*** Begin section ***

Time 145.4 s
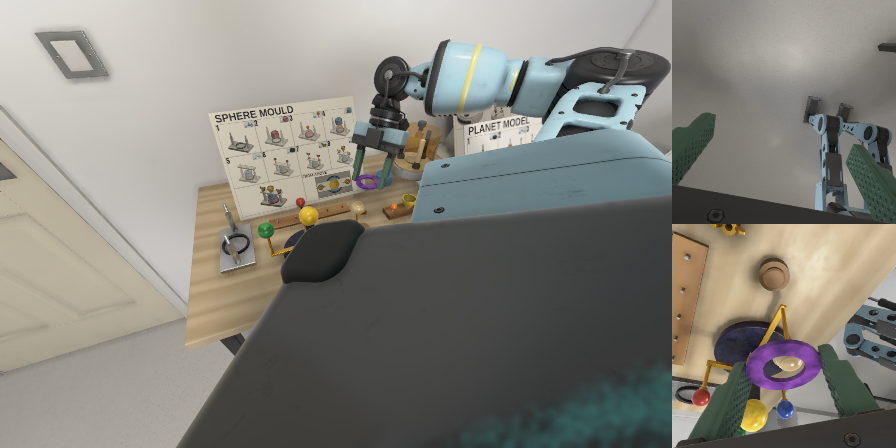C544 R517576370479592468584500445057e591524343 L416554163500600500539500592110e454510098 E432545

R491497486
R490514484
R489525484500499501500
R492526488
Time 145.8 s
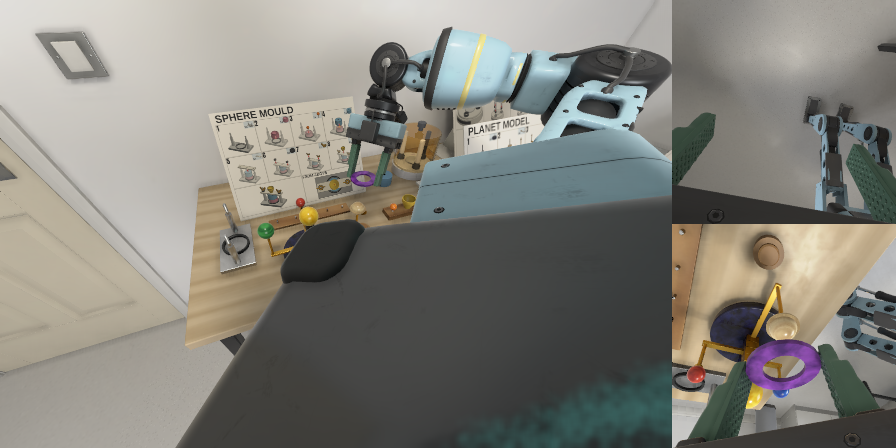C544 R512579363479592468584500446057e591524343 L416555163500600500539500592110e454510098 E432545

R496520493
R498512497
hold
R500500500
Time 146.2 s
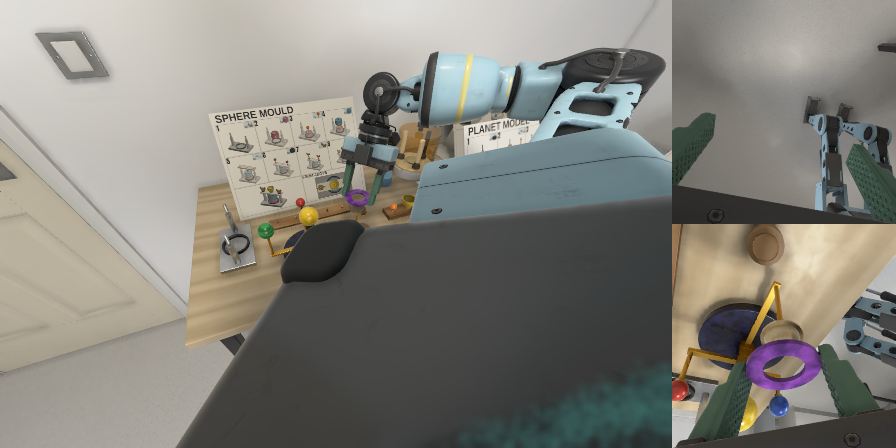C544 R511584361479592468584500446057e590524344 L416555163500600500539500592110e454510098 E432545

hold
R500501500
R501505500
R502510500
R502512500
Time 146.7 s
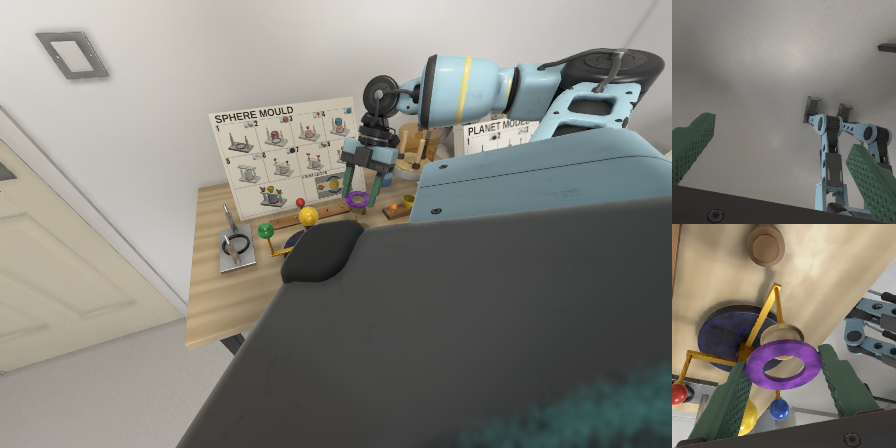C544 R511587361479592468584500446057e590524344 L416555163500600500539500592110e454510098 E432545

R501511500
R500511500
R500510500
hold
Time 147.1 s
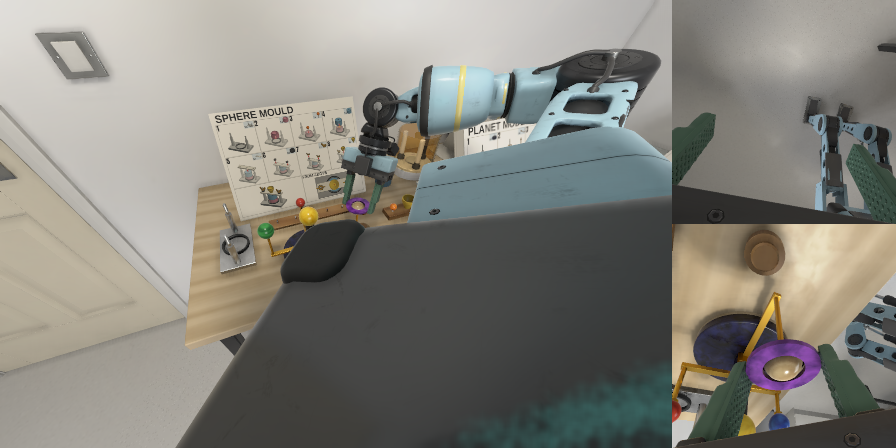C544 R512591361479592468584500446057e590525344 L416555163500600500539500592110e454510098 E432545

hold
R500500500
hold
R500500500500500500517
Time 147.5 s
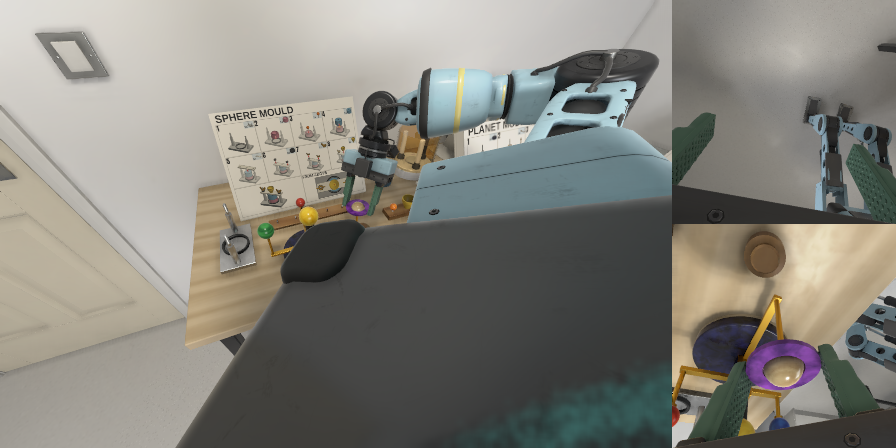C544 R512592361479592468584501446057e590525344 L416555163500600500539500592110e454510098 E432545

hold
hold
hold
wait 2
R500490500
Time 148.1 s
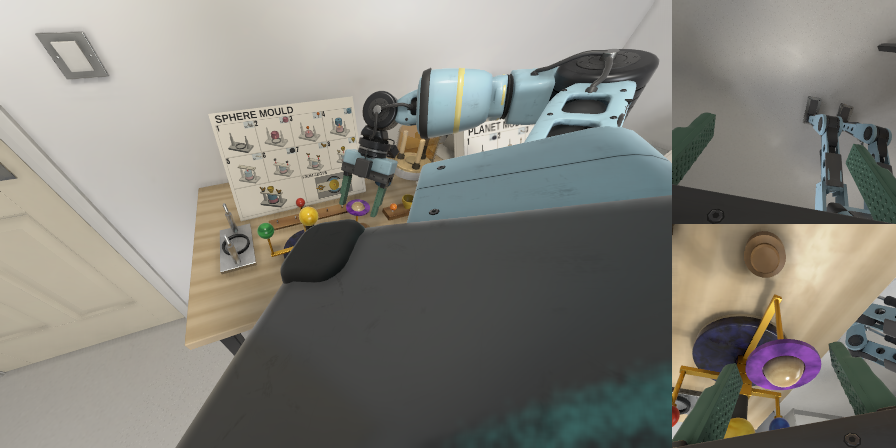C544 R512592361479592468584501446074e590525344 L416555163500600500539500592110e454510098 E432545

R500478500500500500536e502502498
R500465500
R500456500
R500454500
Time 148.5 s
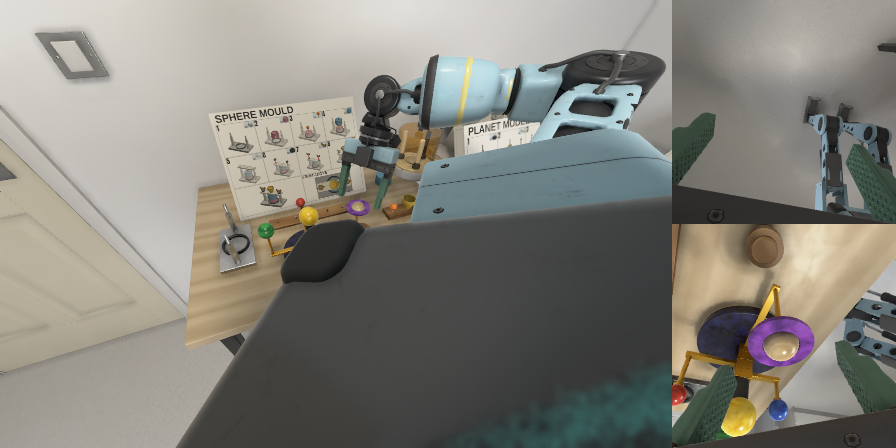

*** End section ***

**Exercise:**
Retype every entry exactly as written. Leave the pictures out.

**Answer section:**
Time 145.4 s
C544 R517576370479592468584500445057e591524343 L416554163500600500539500592110e454510098 E432545

R491497486
R490514484
R489525484500499501500
R492526488
Time 145.8 s
C544 R512579363479592468584500446057e591524343 L416555163500600500539500592110e454510098 E432545

R496520493
R498512497
hold
R500500500
Time 146.2 s
C544 R511584361479592468584500446057e590524344 L416555163500600500539500592110e454510098 E432545

hold
R500501500
R501505500
R502510500
R502512500
Time 146.7 s
C544 R511587361479592468584500446057e590524344 L416555163500600500539500592110e454510098 E432545

R501511500
R500511500
R500510500
hold
Time 147.1 s
C544 R512591361479592468584500446057e590525344 L416555163500600500539500592110e454510098 E432545

hold
R500500500
hold
R500500500500500500517
Time 147.5 s
C544 R512592361479592468584501446057e590525344 L416555163500600500539500592110e454510098 E432545

hold
hold
hold
wait 2
R500490500
Time 148.1 s
C544 R512592361479592468584501446074e590525344 L416555163500600500539500592110e454510098 E432545

R500478500500500500536e502502498
R500465500
R500456500
R500454500
Time 148.5 s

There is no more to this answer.